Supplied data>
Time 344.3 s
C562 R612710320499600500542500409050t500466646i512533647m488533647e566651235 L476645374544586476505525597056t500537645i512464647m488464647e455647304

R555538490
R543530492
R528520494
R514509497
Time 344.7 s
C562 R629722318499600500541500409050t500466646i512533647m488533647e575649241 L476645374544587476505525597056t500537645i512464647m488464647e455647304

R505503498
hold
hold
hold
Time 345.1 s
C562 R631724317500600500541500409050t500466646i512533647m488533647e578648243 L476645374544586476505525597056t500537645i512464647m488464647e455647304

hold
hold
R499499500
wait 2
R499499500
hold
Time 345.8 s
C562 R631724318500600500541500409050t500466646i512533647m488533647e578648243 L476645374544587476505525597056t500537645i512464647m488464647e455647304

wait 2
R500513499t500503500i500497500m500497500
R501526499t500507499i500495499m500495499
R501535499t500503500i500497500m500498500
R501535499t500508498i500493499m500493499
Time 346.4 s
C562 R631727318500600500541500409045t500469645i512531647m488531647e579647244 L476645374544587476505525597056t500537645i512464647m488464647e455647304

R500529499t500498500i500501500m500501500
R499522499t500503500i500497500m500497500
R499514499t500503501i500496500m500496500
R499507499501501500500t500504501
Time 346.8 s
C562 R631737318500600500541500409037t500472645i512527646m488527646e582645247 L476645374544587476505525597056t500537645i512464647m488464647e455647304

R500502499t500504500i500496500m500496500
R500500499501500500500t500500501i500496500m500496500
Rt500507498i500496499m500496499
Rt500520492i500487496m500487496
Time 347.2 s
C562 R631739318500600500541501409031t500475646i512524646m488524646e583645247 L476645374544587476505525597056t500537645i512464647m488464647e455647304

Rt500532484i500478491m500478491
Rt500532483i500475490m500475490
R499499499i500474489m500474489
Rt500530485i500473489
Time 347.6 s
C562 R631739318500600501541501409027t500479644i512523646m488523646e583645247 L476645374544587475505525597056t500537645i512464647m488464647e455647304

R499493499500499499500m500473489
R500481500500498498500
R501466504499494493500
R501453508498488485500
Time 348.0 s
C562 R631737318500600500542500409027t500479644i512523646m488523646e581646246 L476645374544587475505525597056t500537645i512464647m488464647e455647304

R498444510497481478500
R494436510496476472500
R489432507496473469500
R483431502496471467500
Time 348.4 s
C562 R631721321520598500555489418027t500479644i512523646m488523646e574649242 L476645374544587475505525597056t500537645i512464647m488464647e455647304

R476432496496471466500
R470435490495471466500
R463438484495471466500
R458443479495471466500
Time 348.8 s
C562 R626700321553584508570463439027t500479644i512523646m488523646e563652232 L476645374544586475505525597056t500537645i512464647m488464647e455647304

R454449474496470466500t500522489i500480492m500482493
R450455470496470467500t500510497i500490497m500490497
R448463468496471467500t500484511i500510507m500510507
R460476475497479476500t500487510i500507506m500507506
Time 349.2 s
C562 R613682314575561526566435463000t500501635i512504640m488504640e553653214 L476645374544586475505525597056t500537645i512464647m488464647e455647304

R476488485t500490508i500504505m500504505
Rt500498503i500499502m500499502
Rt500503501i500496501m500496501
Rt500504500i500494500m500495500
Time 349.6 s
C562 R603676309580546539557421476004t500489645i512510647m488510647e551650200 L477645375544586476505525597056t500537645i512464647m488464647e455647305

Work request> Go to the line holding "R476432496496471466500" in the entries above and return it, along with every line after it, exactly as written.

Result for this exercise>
R476432496496471466500
R470435490495471466500
R463438484495471466500
R458443479495471466500
Time 348.8 s
C562 R626700321553584508570463439027t500479644i512523646m488523646e563652232 L476645374544586475505525597056t500537645i512464647m488464647e455647304

R454449474496470466500t500522489i500480492m500482493
R450455470496470467500t500510497i500490497m500490497
R448463468496471467500t500484511i500510507m500510507
R460476475497479476500t500487510i500507506m500507506
Time 349.2 s
C562 R613682314575561526566435463000t500501635i512504640m488504640e553653214 L476645374544586475505525597056t500537645i512464647m488464647e455647304

R476488485t500490508i500504505m500504505
Rt500498503i500499502m500499502
Rt500503501i500496501m500496501
Rt500504500i500494500m500495500
Time 349.6 s
C562 R603676309580546539557421476004t500489645i512510647m488510647e551650200 L477645375544586476505525597056t500537645i512464647m488464647e455647305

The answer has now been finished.